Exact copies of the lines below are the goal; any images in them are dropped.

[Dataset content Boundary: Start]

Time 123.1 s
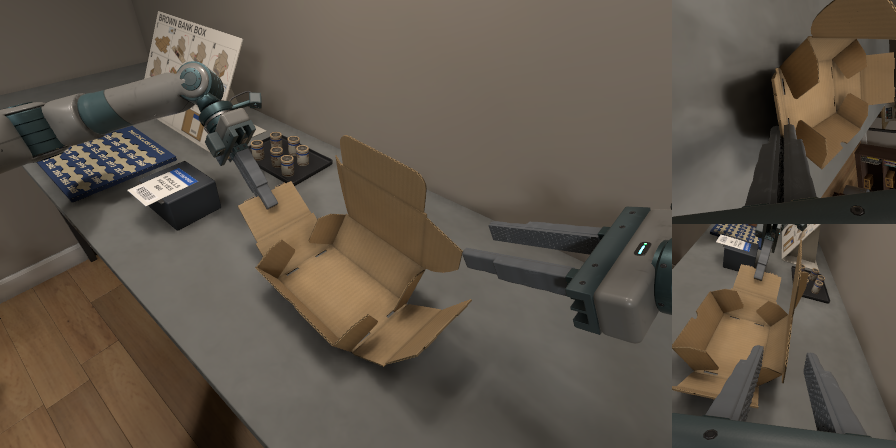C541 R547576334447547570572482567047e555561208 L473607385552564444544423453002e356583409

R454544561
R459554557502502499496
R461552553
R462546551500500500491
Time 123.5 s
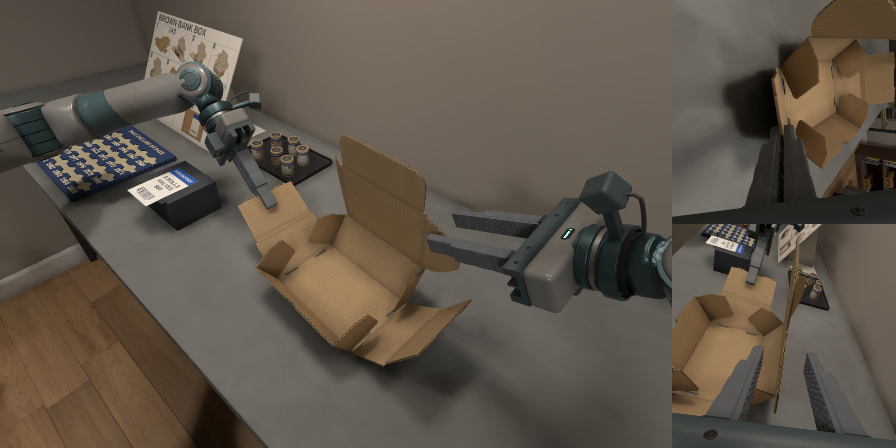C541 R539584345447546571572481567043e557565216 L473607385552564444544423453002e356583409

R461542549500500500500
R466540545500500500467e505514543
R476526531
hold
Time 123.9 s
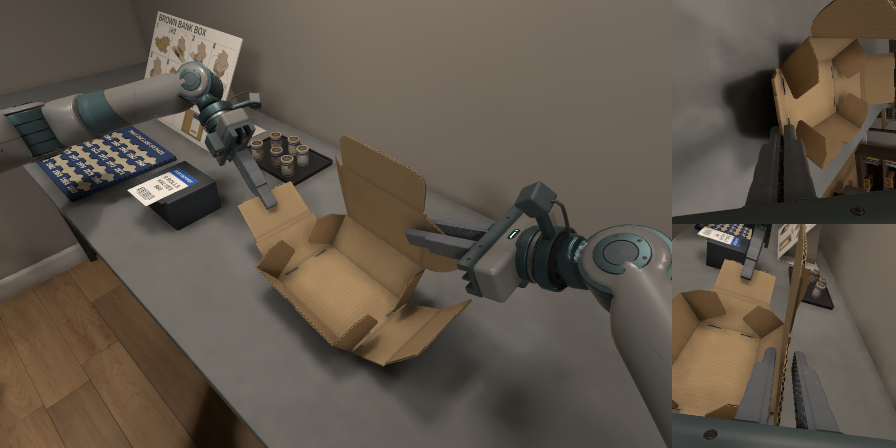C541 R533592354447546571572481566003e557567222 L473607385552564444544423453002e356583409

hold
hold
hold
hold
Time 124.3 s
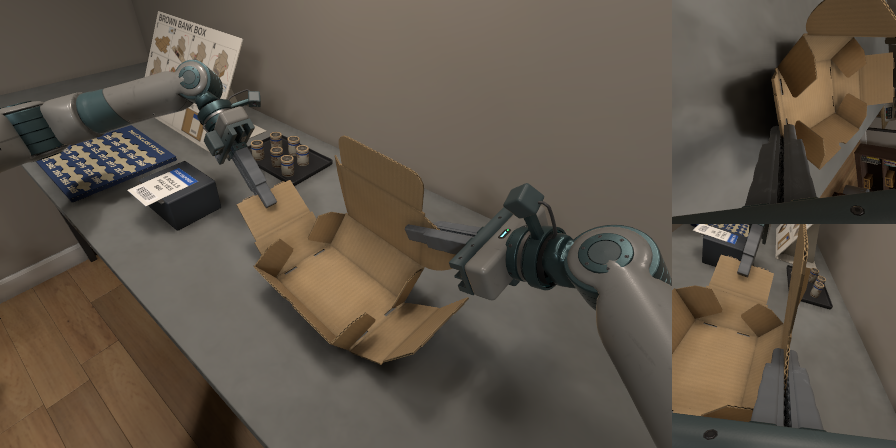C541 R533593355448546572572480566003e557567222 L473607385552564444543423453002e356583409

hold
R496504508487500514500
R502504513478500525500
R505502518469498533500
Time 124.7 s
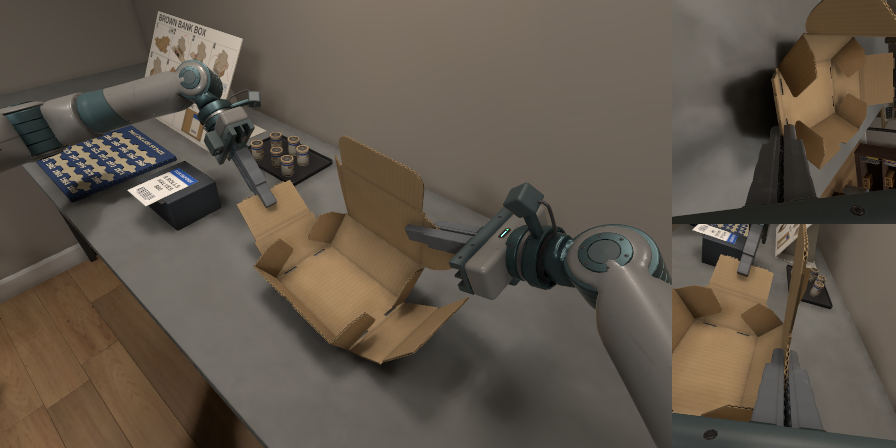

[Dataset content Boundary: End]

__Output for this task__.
Time 123.1 s
C541 R547576334447547570572482567047e555561208 L473607385552564444544423453002e356583409

R454544561
R459554557502502499496
R461552553
R462546551500500500491
Time 123.5 s
C541 R539584345447546571572481567043e557565216 L473607385552564444544423453002e356583409

R461542549500500500500
R466540545500500500467e505514543
R476526531
hold
Time 123.9 s
C541 R533592354447546571572481566003e557567222 L473607385552564444544423453002e356583409

hold
hold
hold
hold
Time 124.3 s
C541 R533593355448546572572480566003e557567222 L473607385552564444543423453002e356583409

hold
R496504508487500514500
R502504513478500525500
R505502518469498533500
Time 124.7 s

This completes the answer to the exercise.